Nonrandomized, open label, single arm, Simon's two stage MinMax design trial of neoadjuvant weekly carboplatin plus paclitaxel, followed by doxorubicin and cyclophosphamide in patients with operable Triple Negative Breast Cancer (TNBC)

Detailed Description

This is a single arm, Phase 2, open label, Simon's two stage MinMax design trial to evaluate the safety and efficacy of weekly carboplatin in combination with standard neoadjuvant chemotherapy in subjects with previously untreated triple negative breast cancers who are candidates for potentially curative surgery.

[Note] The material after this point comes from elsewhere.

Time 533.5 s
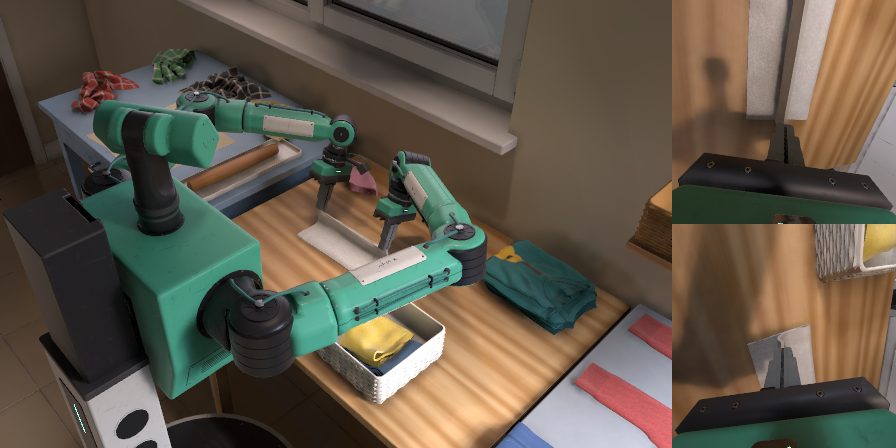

Subjects will receive carboplatin (Area Under the Curve (AUC) 2 mg/mL/min) + paclitaxel (80 mg/m2) Carboplantin plus Paclitaxel (CbP) followed by doxorubicin and cyclophosphamide (AC). All subjects will receive CbP on Day 1 of 12 weekly cycles (Visits CbP1 - CbP12) via infusion during Chemotherapy Segment 1 as indicated in the Study Schema. Dose interruptions and dose modifications are allowed based upon tolerability and may extend Chemotherapy Segment 1 duration to a maximum of 16 weeks. Beginning with Chemotherapy Segment 2 all subjects will receive doxorubicin (60 mg/m2) and cyclophosphamide (600 mg/m2) on Day 1 of four 14-day cycles (Visits AC1 - AC4). For subjects who experience toxicities due to carboplatin, paclitaxel, doxorubicin or cyclophosphamide, the appropriate dose modifications or dosing delays should be managed according to Section 11.2. Dose modifications may result in the total duration of therapy being greater than the planned 24 weeks. The objective of this study is to determine efficacy and tolerability of low dose, weekly carboplatin in combination with weekly paclitaxel followed by standard doxorubicin/cyclophosphamide as neoadjuvant therapy for triple-negative breast cancer.

Study Design

Outcome Measures

Primary Outcome Measures

1. Pathological complete response (pCR) rate [30 months]

   Defined as the absence of residual invasive carcinoma in the resected breast specimen and ipsilateral axillary lymph nodes following completion of neoadjuvant therapy (i.e., ypT0/Tis, ypN0 per the American joint Committee on Cancer staging system) in all subjects completing at least 1 cycle of study treatment (modified intent-to-treat population)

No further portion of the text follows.